Le producteur de jeux de jambes de Chicago, Heavee, a d'abord acquis le goût de la musique dance à travers les dessins animés et les jeux vidéo. Dans une interview, il a cité les partitions chargées de breakbeat de Les Powerpuff Girls et L'avenir de la radio Jet Set comme son introduction à la musique électronique. Certains de ses premiers morceaux qu'il a produits sur une Playstation 2, en utilisant L'usine numérique Hitz de Funkmaster Flex. Sur son premier album de 2018 avec le collectif Teklife, les arrangements de synthé luxuriants et nostalgiques de Heavee distinguent son style du son plus minimaliste de ses pairs, et de celui de 2022. Assaut audio EP, sur Hyperdub, faisait encore plus clairement allusion aux sons de sa jeunesse, en utilisant des mélodies étranges et des échantillons 16 bits pour imiter l'atmosphère des combats de boss.
Le premier album de Heavee pour Hyperdub, Libérez, est en grande partie une étude de conception sonore, explorant d'étranges textures métalliques, du kitsch new-age et des progressions d'accords de club vintage. « Ouvrir! » s'ouvre sur des tons de basse noueux qui ressemblent aux grognements d'une bête de haut niveau dans un jeu de rôle, accompagnés uniquement d'impulsions parasites bourdonnantes. C'est une intro profondément troublante (surtout pour un morceau inséré si tôt dans un disque de danse), mais la patience de Heavee porte ses fruits lorsque les éléments se fondent enfin dans un rythme. Le résultat établit un équilibre entre le collage sonore progressif de Hausu Mountain et les expérimentations les plus purement percussives de SOPHIE ; c'est un nid de guêpes composé de bourdonnements entrecroisés, de battements agités et de gazouillis d'insectoïdes. « Whiplash » est une reconstruction tout aussi industrielle du jeu de jambes : autour d’ordres étourdis et aigus pour « faire l’imbécile avec », Heavee martèle comme s’il érigeait un échafaudage en toile de fond. C'est comme danser car le club se construit encore autour de vous.

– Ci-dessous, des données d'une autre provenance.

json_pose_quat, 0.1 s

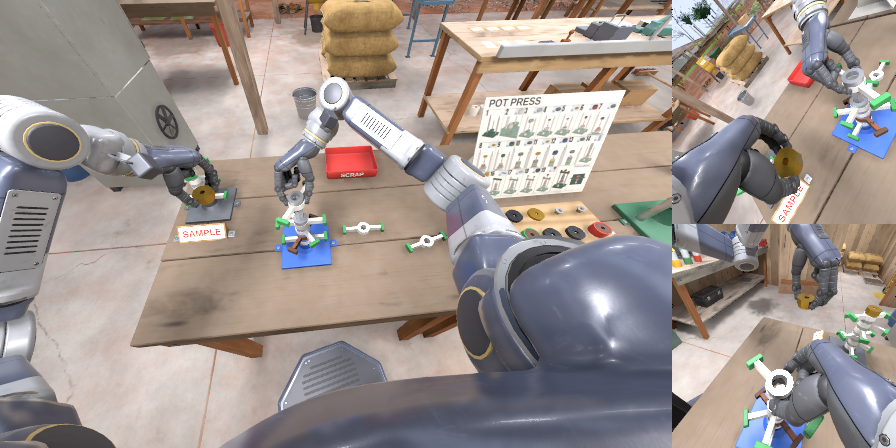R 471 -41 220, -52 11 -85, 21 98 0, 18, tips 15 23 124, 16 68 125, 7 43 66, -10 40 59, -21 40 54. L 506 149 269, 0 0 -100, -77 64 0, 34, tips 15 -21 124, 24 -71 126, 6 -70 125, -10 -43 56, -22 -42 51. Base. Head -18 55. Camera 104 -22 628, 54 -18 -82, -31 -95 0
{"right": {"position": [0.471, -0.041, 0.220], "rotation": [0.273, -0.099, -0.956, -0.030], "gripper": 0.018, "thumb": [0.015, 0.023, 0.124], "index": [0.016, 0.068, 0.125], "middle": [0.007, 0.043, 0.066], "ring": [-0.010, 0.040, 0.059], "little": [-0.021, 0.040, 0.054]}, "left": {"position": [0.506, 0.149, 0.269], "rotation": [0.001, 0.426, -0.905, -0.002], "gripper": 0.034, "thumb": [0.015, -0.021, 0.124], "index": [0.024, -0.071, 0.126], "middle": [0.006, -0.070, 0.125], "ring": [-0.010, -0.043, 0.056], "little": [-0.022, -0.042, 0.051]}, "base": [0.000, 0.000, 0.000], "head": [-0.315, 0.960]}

Ailleurs, Heavee compense ces coupes épurées par une orchestration baroque. L'ouverture « StarSeeker » est aussi jolie que le jeu de jambes, avec des synthés étincelants rappelant l'IDM des années 90 ; « Smoke Break » fait appel au multi-instrumentiste Takayuka Nakamura pour jouer de la trompette en direct sur des claviers de jazz de rêve. Quelques morceaux évitent complètement la batterie, se concentrant plutôt sur le penchant de Heavee pour les sons des synthés classiques. Avec des morceaux de jeu de jambes plus traditionnels comme « CanUFeelIt » et « WorkMe », faisant référence à Goodie Mob, remplissant l'espace entre les idées les plus extravagantes du producteur, Libérez agit comme une enquête à la fois sur l’histoire du genre et sur celle de l’artiste.